Referentes y punteros son hoy las piezas clave del proceso de producción del sufragio. Los punteros que cuentan son los que hablan por el Estado: el concejal, el secretario, el intendente. Los referentes, por su parte, hablan por los colectivos que lideran. Puede ser una familia extensa, un vecindario, un grupo étnico, religioso o deportivo, como en el fútbol. Entre punteros y referentes circulan bienes y servicios variados: bolsones de comida, ayuda a comedores, una franquicia, una tolerancia policial, un «plan».
Se trata de un intercambio cotidiano, continuo, que en un momento se expresa políticamente, en la asistencia a una marcha o en una elección. En el primer caso el colectivo es visible y quiere serlo: desde el transporte hasta las pancartas. En el comicio, el colectivo negociado -denominado «el paquete»- se disimula, y se traduce en votos singulares, secretos. Pero reconocibles por el puntero, quien certifica el cumplimiento de los términos del acuerdo.

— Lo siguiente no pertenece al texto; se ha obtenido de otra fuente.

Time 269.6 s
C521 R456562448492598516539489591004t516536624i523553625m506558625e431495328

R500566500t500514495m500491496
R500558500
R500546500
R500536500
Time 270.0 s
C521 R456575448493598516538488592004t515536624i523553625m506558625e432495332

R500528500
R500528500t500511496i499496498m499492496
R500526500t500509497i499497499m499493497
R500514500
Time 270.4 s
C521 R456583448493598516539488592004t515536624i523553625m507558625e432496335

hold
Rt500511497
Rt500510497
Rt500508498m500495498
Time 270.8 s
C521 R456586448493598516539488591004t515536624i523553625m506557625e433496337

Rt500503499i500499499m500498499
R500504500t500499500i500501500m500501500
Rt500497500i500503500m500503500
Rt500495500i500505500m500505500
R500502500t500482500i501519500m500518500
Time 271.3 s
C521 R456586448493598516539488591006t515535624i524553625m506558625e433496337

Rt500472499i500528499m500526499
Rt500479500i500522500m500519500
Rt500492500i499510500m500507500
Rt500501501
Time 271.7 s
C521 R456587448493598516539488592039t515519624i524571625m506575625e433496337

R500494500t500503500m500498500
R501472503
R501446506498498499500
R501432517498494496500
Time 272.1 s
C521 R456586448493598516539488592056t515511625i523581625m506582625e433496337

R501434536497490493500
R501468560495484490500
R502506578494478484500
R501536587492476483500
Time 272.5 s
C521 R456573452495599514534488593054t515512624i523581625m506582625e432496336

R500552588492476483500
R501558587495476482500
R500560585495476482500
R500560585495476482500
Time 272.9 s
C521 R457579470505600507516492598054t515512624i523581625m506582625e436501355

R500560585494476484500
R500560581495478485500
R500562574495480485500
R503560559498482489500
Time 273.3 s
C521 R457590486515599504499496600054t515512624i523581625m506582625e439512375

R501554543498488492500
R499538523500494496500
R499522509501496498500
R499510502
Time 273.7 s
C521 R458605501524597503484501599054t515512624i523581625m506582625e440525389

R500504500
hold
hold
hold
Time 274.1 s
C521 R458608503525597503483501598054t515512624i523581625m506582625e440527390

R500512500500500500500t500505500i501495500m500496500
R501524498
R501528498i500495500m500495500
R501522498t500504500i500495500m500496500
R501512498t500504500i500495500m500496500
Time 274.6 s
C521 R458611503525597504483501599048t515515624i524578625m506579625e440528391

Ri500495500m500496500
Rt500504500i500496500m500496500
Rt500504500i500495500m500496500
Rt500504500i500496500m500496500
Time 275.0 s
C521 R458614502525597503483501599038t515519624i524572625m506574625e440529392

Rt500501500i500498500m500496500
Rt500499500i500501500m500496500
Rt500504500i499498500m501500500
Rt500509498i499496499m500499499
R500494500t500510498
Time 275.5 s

Es común llamarlo clientelismo. Es una palabra genérica, pobre y descalificante. No da cuenta de los matices de una relación compleja, siempre abierta y en proceso, en la que hay también independencia e imprevisibilidad. Cada persona pertenece simultáneamente a varios colectivos, y su lealtad bascula entre ellos. Los compromisos políticos son flexibles, graduales y reversibles. Los intercambios requieren no sólo una base material, sino también sintonías de forma, tono y trato. La gente no se entrega ni obedece, sino que «acompaña». Manejar todo esto requiere una enorme sabiduría artesanal. Nada es automático. Todo es cambiante, y a la vez regular, como en un caleidoscopio. Al final, se traduce en votos, singulares, cuantificables, acumulativos. A veces, cambian los gobernantes. Usualmente los ratifican.
En esta operación, el partido político tradicional desaparece. Hay funcionarios y punteros. Todos profesionales. Compiten entre sí, administran recursos del Estado y viven de ellos. O esperan su turno para hacerlo. Tampoco existe el Estado, entendido como el lugar del interés general. Hay en cambio un gobierno, que utiliza recursos estatales para montar esta maquinaria productora de sufragios. Hay un partido del gobierno que se nutre del Estado para producir sufragios. Esta es la democracia que tenemos, tan distinta de la imaginada en 1983. Pocos ciudadanos. Poco Estado. Mucho gobierno. Hay opiniones negativas y positivas sobre esta realidad. Pero es la única verdad.
© La Nacion.
dan bronca los cobardes como estos. se esconden detrás de la mentira.
a hipocresía de antifaz.
¿qué les falta para poder decir lo que piensan de verdad, como hacían 50 años atrás?
creo que son bolas.
«La democracia de baja calidad» Pinolesca. Los que (siempre) pierden descalifican a los que (siempre) ganan. «Trampa, trampa, sin ajuste, así cualquiera gana», parecen decir.
yo creo que la democracia les encanta. lo que no les gusta (se ve en sus propias palabras) es que todos voten.